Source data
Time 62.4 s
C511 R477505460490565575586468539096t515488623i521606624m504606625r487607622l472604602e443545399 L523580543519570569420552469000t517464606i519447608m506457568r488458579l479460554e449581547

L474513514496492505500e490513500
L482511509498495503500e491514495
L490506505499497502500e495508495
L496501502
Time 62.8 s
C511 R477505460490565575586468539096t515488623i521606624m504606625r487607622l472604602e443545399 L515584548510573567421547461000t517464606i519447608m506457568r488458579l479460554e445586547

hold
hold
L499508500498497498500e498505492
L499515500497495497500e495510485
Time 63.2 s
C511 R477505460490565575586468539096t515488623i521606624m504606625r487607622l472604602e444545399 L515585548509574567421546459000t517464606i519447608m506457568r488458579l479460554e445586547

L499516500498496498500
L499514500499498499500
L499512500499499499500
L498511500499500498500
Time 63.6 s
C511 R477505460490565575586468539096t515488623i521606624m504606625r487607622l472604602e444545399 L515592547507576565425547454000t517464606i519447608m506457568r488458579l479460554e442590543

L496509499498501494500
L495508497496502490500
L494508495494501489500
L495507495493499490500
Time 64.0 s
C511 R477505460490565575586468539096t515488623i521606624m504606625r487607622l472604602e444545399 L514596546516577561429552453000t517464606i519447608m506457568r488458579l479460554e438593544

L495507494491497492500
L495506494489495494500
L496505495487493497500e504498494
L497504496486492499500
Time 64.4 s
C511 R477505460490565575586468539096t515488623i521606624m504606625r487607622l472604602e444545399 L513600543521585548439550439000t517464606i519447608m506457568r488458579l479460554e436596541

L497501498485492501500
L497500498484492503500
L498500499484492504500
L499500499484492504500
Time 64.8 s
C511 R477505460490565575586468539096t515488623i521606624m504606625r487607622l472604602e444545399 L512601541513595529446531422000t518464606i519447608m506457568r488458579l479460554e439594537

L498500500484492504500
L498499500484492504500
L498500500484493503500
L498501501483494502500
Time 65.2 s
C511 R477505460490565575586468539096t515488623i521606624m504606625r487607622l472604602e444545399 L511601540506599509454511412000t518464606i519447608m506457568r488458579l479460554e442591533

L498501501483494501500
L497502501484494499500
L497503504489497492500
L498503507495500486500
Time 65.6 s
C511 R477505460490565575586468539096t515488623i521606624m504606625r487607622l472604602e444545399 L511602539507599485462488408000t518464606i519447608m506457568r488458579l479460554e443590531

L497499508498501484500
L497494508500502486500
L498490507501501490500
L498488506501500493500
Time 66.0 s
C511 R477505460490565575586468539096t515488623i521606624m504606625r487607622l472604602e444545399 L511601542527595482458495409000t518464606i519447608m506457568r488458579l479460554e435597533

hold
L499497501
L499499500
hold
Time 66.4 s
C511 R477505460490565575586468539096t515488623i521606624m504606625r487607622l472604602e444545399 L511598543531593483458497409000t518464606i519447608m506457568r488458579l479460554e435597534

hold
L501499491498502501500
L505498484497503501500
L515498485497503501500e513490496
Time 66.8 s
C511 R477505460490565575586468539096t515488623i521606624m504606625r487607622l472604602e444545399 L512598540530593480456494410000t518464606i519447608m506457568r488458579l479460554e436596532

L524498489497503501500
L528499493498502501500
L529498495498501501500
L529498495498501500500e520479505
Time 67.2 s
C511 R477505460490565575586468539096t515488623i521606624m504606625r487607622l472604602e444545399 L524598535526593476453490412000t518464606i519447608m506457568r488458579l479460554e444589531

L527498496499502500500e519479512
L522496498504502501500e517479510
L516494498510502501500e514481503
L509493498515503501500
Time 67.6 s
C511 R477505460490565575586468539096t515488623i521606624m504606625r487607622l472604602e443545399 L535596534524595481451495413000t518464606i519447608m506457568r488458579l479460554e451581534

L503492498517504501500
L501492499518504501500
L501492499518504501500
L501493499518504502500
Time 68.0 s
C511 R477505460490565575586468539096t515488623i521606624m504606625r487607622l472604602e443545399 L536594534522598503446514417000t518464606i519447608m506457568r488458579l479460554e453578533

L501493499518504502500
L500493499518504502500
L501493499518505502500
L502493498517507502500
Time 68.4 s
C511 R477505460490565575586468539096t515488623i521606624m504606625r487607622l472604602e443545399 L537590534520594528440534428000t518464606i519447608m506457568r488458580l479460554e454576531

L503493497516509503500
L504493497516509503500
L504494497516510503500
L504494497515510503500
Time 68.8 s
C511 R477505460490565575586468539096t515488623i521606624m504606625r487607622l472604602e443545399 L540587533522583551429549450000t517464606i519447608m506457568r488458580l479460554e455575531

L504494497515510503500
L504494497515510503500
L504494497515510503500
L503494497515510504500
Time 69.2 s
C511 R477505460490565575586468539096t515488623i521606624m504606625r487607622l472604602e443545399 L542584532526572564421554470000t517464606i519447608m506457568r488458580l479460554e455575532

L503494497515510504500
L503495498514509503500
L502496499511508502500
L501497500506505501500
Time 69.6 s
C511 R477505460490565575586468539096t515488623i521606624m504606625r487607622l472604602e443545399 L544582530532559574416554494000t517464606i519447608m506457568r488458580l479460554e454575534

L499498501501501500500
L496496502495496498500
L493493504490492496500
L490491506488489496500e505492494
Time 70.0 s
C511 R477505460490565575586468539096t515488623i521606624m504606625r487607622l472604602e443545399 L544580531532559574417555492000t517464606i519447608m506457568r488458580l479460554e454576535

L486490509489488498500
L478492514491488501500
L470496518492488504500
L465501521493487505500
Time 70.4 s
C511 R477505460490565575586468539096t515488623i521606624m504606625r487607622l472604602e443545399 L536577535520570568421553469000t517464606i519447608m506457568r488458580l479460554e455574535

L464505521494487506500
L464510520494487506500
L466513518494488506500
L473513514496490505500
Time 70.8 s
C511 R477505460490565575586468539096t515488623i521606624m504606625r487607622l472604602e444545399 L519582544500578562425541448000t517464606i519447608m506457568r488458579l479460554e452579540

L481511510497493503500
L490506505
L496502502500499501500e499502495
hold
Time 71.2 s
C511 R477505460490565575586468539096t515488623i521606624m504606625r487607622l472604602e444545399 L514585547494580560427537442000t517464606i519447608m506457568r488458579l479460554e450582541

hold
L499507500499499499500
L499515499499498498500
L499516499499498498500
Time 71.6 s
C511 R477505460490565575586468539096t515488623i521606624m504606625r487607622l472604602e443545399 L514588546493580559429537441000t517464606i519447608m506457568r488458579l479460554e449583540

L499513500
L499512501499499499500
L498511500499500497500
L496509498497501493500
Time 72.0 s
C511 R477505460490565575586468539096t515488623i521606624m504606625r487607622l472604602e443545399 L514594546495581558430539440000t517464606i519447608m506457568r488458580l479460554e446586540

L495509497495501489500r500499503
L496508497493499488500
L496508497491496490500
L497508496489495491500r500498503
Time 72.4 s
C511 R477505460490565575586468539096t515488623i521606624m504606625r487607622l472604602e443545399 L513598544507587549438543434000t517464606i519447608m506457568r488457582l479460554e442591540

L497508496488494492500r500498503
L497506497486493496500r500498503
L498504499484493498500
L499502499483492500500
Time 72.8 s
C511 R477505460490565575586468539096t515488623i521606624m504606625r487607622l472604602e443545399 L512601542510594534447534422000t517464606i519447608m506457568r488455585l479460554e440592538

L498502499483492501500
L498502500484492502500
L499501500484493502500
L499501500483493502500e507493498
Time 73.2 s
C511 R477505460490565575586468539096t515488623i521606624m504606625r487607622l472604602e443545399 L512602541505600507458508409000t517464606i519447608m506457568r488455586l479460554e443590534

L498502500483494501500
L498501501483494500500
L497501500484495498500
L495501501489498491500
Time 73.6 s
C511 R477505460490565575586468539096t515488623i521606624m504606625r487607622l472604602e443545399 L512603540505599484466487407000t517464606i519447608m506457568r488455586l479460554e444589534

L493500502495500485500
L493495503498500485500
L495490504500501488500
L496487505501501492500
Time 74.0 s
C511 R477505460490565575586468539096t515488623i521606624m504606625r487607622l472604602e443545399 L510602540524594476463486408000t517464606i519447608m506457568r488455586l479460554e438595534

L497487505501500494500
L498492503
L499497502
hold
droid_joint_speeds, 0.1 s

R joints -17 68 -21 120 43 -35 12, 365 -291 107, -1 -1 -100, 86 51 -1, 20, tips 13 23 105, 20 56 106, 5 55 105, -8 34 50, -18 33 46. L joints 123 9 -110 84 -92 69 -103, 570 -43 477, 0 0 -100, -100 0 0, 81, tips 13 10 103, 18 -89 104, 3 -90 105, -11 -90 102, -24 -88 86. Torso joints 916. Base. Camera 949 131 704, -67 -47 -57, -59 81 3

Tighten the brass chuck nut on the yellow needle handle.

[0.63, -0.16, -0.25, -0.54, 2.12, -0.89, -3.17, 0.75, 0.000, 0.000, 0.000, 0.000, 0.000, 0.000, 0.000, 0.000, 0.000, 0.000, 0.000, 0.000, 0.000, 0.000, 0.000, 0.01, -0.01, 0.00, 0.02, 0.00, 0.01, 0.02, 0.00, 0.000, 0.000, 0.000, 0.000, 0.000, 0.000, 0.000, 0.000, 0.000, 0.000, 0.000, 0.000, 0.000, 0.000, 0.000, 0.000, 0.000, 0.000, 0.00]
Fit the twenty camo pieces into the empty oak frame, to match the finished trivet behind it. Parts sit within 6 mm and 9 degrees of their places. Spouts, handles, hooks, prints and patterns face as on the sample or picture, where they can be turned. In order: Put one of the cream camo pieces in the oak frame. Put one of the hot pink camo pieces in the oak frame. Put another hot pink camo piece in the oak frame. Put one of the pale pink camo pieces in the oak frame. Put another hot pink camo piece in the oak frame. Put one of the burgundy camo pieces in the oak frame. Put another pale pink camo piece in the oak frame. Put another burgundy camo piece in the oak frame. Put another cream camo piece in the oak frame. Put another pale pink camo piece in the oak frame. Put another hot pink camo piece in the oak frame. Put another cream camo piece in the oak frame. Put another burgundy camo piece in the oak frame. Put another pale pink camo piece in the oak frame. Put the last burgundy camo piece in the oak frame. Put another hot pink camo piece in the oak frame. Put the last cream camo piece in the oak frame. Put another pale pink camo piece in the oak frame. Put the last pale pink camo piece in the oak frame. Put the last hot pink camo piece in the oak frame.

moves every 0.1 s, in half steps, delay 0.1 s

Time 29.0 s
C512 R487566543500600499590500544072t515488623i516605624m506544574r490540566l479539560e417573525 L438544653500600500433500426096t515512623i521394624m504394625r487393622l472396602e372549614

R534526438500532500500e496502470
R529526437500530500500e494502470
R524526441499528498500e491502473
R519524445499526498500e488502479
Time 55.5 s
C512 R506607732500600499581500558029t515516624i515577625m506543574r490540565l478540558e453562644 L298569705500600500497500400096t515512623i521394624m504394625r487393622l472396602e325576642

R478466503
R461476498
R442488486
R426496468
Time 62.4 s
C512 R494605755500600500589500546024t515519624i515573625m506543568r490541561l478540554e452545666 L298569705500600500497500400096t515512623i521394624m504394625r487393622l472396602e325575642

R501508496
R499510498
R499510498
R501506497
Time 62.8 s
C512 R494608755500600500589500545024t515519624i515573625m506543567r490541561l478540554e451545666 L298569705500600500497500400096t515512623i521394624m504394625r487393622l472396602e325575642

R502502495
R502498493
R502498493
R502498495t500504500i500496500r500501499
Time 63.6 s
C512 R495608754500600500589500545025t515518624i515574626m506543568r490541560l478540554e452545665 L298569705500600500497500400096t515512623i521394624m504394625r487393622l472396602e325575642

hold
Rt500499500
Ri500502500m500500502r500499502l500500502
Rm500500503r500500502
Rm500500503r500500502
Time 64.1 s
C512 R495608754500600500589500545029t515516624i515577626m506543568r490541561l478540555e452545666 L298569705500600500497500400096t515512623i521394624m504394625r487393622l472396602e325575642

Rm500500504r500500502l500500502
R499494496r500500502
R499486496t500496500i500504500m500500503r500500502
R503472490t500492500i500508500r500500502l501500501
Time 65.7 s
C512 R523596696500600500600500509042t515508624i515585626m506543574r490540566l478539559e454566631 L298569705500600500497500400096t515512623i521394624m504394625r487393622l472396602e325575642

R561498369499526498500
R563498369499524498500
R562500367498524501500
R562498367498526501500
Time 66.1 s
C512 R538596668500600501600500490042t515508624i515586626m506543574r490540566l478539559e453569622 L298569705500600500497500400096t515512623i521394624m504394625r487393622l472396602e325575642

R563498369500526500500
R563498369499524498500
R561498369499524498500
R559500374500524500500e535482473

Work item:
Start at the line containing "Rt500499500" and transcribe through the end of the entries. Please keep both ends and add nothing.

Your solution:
Rt500499500
Ri500502500m500500502r500499502l500500502
Rm500500503r500500502
Rm500500503r500500502
Time 64.1 s
C512 R495608754500600500589500545029t515516624i515577626m506543568r490541561l478540555e452545666 L298569705500600500497500400096t515512623i521394624m504394625r487393622l472396602e325575642

Rm500500504r500500502l500500502
R499494496r500500502
R499486496t500496500i500504500m500500503r500500502
R503472490t500492500i500508500r500500502l501500501
Time 65.7 s
C512 R523596696500600500600500509042t515508624i515585626m506543574r490540566l478539559e454566631 L298569705500600500497500400096t515512623i521394624m504394625r487393622l472396602e325575642

R561498369499526498500
R563498369499524498500
R562500367498524501500
R562498367498526501500
Time 66.1 s
C512 R538596668500600501600500490042t515508624i515586626m506543574r490540566l478539559e453569622 L298569705500600500497500400096t515512623i521394624m504394625r487393622l472396602e325575642

R563498369500526500500
R563498369499524498500
R561498369499524498500
R559500374500524500500e535482473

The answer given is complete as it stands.